Hiçbir şey söylemeden bana yaklaşıp elindeki bardağı uzattı. Cengiz bile bana bakmamaya çalışıyordu.

"Benimle konuşmayacak mısın?" dediğimde gözleri kısa bir süre beni buldu. Sonra yeniden başka tarafa bakamaya başladı.

"Suyunu al." dedi sert konuşmaya çalışarak.  Zincirli ellerimi öne doğru getirdiğimde sesleri duyan Cengizin yüzünde acı bir ifade oluşmuştu.

"Bana inanmak istiyorsun." dedim elindeki bardağı alarak. Gözleri ifadesiz bir şekilde bana döndü.

"Hayır. " dedi bakmaya devam ederek. Ama gözleri aynı şeyi söylemiyordu. Belki çok iyi anlamazdım insanların bakışlarını ama burada geçirdiğim kaç haftanın sonucunda Cengizi az daha olsun tanımıştım. Çok iyi ve yumşak bir kalbe sahipti ve o belki de buraya ilk ayak bastığımdan beri yanımda olan ilk kişi oldu. Beni buldukları ilk anda bile benden şüphe etmelerine rağmen beni korudu, o silah sesleri kulağımı batırırken beni rahatlatmaya çalıştı.

"Ben yapmadım Cengiz. " dedim yeniden bana bakmasını sağlayarak.

"Suyunu iç. " diyerek yüzünü diğer tarafa çevirdi yine.

"Ben yapmadım. " dedim tekrar. "Ben hiçbir şey yapmadım. " diyerek sesimi yükselttim.

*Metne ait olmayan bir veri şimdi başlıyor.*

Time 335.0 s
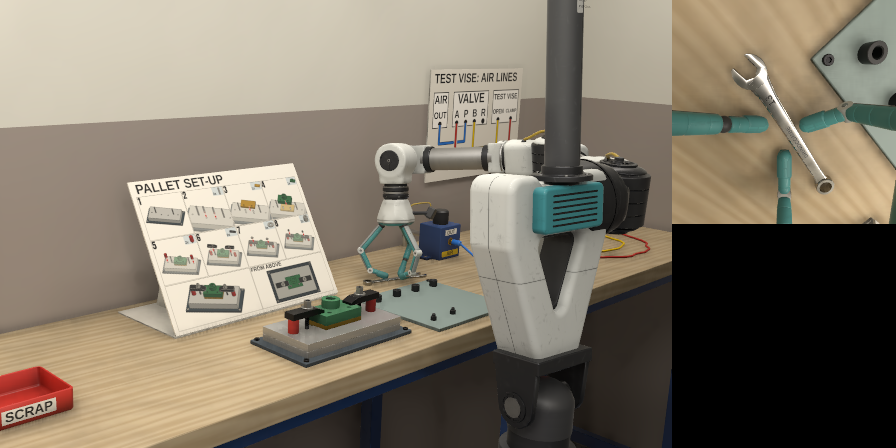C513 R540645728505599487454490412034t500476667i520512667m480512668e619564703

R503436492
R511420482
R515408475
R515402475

O ise aniden bana dönerek bağırdı.

"Kardeşlerim öldü!" Cengizin gözleri bile alev almıştı. "Benim kardeşlerim öldü! Sadece bir hafta önce omuz omuza savaştığım kardeşim, ben yaralandığımda beni orada bırakmayıp omuzunda taşıyan kardeşim öldü. " dedi gözleri dolarak. "Ve ben hiçbir şey yapamadım." dedi acıyla.

"Üzgünüm." dedim benim de gözlerim dolarken.

"Hayır, suçlusun. " dediğinde ağzımı yeniden açacakken izin vermedi.

"Komutanın odasından koordinatlarımızı alıp ispiyonlaya bilecek tek kişi sendin!" Dedi dişlerinin arasından. "Oradaki herkes senden önce de vardı. Ve hep birlikte savaştık. Bir tek sen...sen Gece." gözlerindeki öfke yerini çoktan acıya bırakmıştı.

"Ben yapmadım. " dedim tekrar. Kafasını alayla sallamaya başladı. "Kim yaptı o zaman?" dedi gözlerini bana dikerek. Cevap bekliyor gibi hiç çekmedi.

"Bilmiyorum." Bunun üzerinde yüzünde alaylı gülümseme oldu.

"Sen bile bilmiyorsun be Gece. Kendini bizim yerimize koysana. Aylardır savaştığın insanlardan mı şüphe edersin, yoksa sadece bir kaç haftadır gelen ve geldiği günden olaylar hiç eksik olmadan devam eden bir kızdan mı?" Ve ben hiçbir şey diyemedim. Haklıydı... Hayat yine bana çok büyük bir oyun oynuyordu. Beni kocaman bir çukura düşürmüş çıkmam için hiçbir dal bırakmamıştı.